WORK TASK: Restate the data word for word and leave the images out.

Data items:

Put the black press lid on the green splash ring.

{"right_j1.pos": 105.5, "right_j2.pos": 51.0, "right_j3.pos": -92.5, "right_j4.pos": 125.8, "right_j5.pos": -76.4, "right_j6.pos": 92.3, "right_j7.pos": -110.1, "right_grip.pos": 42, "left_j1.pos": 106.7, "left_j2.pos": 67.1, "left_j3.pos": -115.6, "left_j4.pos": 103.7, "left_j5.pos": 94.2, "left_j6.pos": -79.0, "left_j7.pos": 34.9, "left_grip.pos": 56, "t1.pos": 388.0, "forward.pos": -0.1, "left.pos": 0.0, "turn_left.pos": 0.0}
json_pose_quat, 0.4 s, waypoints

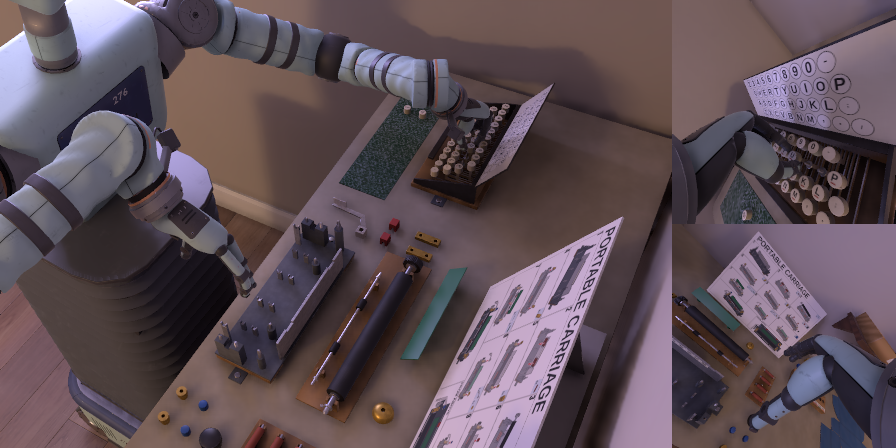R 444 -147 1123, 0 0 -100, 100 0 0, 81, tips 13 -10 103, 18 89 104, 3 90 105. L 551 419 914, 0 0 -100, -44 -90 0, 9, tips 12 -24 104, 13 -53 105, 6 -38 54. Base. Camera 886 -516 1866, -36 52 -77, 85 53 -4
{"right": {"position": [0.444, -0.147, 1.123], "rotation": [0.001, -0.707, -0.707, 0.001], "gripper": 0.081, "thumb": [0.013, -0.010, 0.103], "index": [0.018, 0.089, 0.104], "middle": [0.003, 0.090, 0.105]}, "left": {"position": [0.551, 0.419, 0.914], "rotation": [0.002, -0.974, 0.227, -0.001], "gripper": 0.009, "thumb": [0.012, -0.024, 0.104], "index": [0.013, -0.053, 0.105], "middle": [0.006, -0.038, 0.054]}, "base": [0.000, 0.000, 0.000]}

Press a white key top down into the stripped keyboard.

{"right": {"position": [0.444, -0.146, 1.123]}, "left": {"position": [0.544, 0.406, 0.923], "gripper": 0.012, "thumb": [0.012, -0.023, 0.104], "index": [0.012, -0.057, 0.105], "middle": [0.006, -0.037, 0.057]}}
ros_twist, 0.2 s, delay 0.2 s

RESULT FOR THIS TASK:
Put the black press lid on the green splash ring.

{"right_j1.pos": 105.5, "right_j2.pos": 51.0, "right_j3.pos": -92.5, "right_j4.pos": 125.8, "right_j5.pos": -76.4, "right_j6.pos": 92.3, "right_j7.pos": -110.1, "right_grip.pos": 42, "left_j1.pos": 106.7, "left_j2.pos": 67.1, "left_j3.pos": -115.6, "left_j4.pos": 103.7, "left_j5.pos": 94.2, "left_j6.pos": -79.0, "left_j7.pos": 34.9, "left_grip.pos": 56, "t1.pos": 388.0, "forward.pos": -0.1, "left.pos": 0.0, "turn_left.pos": 0.0}
json_pose_quat, 0.4 s, waypoints

R 444 -147 1123, 0 0 -100, 100 0 0, 81, tips 13 -10 103, 18 89 104, 3 90 105. L 551 419 914, 0 0 -100, -44 -90 0, 9, tips 12 -24 104, 13 -53 105, 6 -38 54. Base. Camera 886 -516 1866, -36 52 -77, 85 53 -4
{"right": {"position": [0.444, -0.147, 1.123], "rotation": [0.001, -0.707, -0.707, 0.001], "gripper": 0.081, "thumb": [0.013, -0.010, 0.103], "index": [0.018, 0.089, 0.104], "middle": [0.003, 0.090, 0.105]}, "left": {"position": [0.551, 0.419, 0.914], "rotation": [0.002, -0.974, 0.227, -0.001], "gripper": 0.009, "thumb": [0.012, -0.024, 0.104], "index": [0.013, -0.053, 0.105], "middle": [0.006, -0.038, 0.054]}, "base": [0.000, 0.000, 0.000]}

Press a white key top down into the stripped keyboard.

{"right": {"position": [0.444, -0.146, 1.123]}, "left": {"position": [0.544, 0.406, 0.923], "gripper": 0.012, "thumb": [0.012, -0.023, 0.104], "index": [0.012, -0.057, 0.105], "middle": [0.006, -0.037, 0.057]}}
ros_twist, 0.2 s, delay 0.2 s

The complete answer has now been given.